Who owns Tomago Aluminium?

Tomago Aluminium is a joint venture owned by three shareholders: Rio Tinto (51.55%), Gove Aluminium Finance Limited (GAF) (25.2%), and Hydro Aluminium (23.25%). Rio Tinto serves as the managing partner, overseeing operations and strategic planning. The ownership structure ensures a blend of global expertise in aluminium smelting and infrastructure investment.

What does Tomago Aluminium do?

Tomago Aluminium operates an electrolytic smelter that produces primary aluminium metal from refined alumina. The plant converts alumina into aluminium ingots through a high-energy smelting process involving potline operation and electrolytic reduction. The final products are used in sectors like construction, transportation, and manufacturing.

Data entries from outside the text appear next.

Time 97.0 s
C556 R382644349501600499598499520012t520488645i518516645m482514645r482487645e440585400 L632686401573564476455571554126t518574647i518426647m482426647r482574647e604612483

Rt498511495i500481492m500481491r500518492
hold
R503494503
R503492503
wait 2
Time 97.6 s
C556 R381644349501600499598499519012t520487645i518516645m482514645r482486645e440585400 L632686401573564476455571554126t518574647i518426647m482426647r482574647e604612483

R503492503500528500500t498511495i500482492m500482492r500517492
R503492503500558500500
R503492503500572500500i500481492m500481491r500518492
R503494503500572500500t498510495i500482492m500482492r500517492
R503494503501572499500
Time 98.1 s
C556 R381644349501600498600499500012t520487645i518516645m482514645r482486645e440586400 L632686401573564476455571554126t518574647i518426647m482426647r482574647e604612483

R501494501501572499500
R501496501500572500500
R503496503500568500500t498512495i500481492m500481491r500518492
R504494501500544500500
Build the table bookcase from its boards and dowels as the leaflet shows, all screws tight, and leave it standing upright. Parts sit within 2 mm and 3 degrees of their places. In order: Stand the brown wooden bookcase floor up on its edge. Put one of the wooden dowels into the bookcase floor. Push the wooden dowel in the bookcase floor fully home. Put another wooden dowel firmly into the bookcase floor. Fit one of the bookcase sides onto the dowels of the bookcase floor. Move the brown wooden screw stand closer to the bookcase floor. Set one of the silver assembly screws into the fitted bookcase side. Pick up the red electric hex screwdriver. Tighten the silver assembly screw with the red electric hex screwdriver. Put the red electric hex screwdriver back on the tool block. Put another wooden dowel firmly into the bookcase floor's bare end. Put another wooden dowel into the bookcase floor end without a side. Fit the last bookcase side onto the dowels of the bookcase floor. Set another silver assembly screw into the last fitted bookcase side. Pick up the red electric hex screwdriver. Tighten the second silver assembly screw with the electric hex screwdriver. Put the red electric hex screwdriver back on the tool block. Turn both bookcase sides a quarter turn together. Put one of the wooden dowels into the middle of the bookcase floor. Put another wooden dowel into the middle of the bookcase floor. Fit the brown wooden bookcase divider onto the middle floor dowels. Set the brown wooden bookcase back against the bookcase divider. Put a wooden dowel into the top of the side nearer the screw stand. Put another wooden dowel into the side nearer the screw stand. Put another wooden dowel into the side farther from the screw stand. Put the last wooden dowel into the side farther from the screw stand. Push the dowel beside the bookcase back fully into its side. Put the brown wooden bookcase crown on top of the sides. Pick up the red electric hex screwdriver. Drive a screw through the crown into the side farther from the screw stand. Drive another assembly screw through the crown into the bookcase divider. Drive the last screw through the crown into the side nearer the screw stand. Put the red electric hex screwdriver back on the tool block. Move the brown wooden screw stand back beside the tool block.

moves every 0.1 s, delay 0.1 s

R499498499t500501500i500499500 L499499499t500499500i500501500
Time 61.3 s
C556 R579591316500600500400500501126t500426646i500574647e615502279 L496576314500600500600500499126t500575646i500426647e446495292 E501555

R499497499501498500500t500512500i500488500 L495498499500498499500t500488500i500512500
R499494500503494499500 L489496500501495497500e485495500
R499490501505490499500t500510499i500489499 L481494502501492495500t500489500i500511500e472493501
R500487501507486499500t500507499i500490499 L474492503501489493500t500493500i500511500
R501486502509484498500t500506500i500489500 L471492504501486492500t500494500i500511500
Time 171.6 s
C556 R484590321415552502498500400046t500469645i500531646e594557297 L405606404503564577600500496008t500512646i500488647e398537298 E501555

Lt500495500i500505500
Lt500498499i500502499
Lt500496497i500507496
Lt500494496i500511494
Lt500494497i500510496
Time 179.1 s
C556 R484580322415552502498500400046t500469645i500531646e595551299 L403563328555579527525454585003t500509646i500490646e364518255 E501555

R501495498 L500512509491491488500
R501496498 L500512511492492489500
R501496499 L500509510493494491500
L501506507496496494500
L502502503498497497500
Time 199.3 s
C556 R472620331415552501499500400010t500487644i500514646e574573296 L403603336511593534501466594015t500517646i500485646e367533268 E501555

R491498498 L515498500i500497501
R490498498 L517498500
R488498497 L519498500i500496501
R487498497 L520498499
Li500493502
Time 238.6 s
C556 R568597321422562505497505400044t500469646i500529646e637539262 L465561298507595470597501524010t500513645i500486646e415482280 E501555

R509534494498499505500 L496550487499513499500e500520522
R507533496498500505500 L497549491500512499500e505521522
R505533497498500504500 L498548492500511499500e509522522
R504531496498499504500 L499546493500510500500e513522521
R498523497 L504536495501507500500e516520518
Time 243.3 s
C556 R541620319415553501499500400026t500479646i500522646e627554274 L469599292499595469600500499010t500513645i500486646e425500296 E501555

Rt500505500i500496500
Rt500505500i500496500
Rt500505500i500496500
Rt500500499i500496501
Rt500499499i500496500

How much does Tomago Aluminium pay?

While specific salary figures vary by role, industry reports suggest competitive compensation for technical, engineering, and operations staff at Tomago Aluminium. The site’s strategic role and energy-intensive processes require a skilled workforce, often offering above-average wages for the region. Additionally, union representation ensures compliance with Australian labour standards.

What items are prohibited at Tomago Aluminium?

As an industrial site with stringent safety protocols, prohibited items typically include:

  • Flammable or explosive materials
  • Unauthorized recording devices
  • Personal electronic devices in restricted areas
  • Alcohol and drugs

Strict adherence to safety and compliance standards is enforced to protect both personnel and equipment.